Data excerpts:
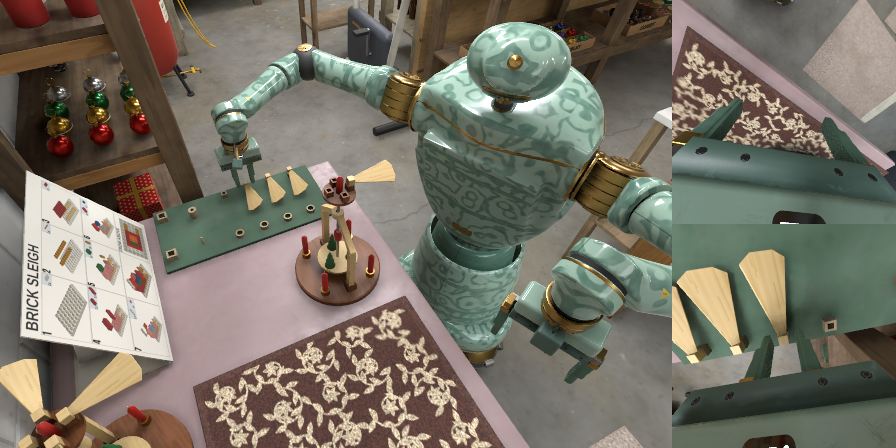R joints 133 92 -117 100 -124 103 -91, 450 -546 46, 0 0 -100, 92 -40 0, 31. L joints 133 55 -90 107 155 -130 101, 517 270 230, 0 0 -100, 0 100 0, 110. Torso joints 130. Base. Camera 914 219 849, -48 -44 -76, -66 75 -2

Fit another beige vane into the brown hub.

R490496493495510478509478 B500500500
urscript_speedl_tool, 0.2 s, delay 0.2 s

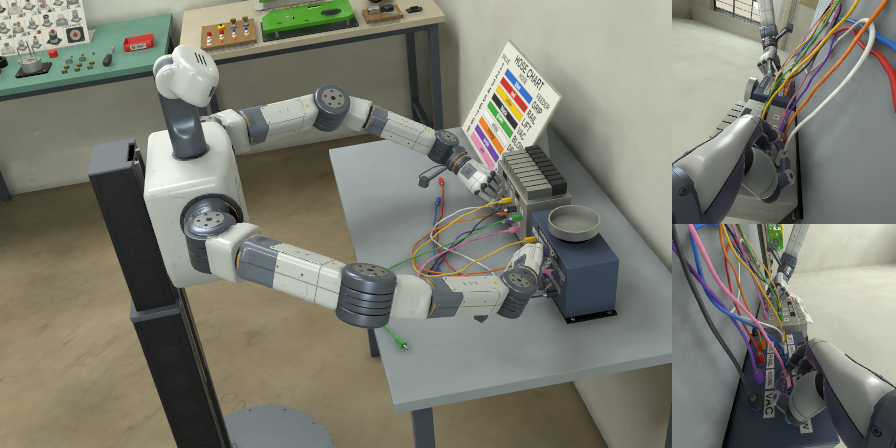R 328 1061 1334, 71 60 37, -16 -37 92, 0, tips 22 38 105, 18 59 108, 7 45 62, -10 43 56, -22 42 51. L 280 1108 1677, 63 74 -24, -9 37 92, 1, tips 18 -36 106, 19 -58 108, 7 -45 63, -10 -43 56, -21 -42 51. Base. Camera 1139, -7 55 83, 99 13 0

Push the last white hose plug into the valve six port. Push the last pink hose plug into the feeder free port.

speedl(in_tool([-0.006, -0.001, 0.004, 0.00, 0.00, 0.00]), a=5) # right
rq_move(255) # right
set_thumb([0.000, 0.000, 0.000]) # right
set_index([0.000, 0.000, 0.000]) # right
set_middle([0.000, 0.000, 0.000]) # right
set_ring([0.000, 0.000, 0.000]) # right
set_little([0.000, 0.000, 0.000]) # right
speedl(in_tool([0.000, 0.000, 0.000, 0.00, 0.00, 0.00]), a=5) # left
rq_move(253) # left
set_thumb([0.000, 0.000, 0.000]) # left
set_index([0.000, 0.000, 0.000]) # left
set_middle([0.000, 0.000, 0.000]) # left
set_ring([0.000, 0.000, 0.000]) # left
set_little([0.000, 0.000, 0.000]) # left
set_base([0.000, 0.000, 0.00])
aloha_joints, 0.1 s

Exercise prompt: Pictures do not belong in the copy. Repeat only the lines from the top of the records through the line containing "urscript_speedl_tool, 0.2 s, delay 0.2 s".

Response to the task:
R joints 133 92 -117 100 -124 103 -91, 450 -546 46, 0 0 -100, 92 -40 0, 31. L joints 133 55 -90 107 155 -130 101, 517 270 230, 0 0 -100, 0 100 0, 110. Torso joints 130. Base. Camera 914 219 849, -48 -44 -76, -66 75 -2

Fit another beige vane into the brown hub.

R490496493495510478509478 B500500500
urscript_speedl_tool, 0.2 s, delay 0.2 s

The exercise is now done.